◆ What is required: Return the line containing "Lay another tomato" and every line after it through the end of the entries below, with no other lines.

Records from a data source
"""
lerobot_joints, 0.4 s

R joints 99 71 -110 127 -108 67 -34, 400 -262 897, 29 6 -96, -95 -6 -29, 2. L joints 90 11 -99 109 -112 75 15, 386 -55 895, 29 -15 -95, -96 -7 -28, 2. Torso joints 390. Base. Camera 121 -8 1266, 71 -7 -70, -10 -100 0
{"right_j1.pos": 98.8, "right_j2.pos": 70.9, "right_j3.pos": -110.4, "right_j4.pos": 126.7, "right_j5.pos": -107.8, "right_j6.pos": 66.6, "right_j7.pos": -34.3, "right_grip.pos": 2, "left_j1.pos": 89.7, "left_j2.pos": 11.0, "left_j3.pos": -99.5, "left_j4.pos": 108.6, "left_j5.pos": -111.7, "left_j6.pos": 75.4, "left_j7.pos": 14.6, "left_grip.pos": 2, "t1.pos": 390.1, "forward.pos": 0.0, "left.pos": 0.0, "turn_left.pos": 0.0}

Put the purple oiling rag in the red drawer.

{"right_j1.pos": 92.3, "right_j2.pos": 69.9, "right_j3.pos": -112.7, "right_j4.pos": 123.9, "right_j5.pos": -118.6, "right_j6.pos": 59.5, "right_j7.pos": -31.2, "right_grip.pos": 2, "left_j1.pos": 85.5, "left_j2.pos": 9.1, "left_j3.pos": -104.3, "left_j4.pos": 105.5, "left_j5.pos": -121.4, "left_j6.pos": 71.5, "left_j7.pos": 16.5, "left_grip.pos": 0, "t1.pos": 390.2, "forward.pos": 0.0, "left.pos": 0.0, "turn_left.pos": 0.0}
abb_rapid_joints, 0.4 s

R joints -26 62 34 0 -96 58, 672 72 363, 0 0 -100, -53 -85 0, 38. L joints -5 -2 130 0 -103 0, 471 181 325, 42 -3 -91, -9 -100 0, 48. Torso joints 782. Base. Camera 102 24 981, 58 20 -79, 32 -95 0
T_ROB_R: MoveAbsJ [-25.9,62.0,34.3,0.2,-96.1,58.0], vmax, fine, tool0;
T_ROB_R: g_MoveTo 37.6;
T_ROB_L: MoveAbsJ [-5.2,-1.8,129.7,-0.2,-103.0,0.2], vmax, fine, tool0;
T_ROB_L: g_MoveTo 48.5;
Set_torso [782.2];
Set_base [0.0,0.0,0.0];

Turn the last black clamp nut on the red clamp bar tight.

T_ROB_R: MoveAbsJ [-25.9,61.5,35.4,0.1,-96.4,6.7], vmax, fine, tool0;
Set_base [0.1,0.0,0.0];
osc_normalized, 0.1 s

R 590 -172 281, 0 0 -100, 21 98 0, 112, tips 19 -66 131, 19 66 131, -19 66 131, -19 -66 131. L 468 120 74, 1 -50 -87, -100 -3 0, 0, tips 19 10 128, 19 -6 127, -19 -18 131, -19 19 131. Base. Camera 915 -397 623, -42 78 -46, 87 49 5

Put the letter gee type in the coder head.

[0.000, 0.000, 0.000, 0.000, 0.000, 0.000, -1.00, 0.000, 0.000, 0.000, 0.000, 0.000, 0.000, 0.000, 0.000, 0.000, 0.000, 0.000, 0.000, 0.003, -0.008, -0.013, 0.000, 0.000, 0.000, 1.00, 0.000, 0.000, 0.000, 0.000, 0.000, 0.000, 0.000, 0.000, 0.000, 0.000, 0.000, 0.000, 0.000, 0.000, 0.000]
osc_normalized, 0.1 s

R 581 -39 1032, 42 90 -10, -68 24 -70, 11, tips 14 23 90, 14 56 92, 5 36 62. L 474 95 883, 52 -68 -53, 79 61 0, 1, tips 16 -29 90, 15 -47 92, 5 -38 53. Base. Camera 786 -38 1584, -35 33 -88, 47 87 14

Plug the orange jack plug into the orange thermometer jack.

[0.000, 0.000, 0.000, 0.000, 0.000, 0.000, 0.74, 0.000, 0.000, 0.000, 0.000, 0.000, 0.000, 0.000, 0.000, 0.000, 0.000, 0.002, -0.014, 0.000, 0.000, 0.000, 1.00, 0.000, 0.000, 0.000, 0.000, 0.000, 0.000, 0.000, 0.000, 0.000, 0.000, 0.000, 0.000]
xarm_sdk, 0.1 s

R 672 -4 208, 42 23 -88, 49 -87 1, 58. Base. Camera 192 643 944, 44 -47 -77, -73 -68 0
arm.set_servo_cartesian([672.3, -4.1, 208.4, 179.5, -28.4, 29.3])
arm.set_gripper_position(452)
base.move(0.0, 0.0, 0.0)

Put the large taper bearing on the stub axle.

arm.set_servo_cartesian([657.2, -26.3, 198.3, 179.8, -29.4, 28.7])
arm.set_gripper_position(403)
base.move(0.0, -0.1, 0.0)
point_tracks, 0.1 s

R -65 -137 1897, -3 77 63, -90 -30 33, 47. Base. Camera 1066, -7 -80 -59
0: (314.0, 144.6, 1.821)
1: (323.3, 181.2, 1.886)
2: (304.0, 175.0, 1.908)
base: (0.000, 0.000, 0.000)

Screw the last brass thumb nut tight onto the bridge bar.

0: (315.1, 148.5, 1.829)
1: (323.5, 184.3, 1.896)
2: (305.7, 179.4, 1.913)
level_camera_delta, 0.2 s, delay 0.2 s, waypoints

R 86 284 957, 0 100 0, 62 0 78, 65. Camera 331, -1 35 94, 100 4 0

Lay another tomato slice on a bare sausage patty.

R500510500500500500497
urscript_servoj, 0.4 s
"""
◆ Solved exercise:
Lay another tomato slice on a bare sausage patty.

R500510500500500500497
urscript_servoj, 0.4 s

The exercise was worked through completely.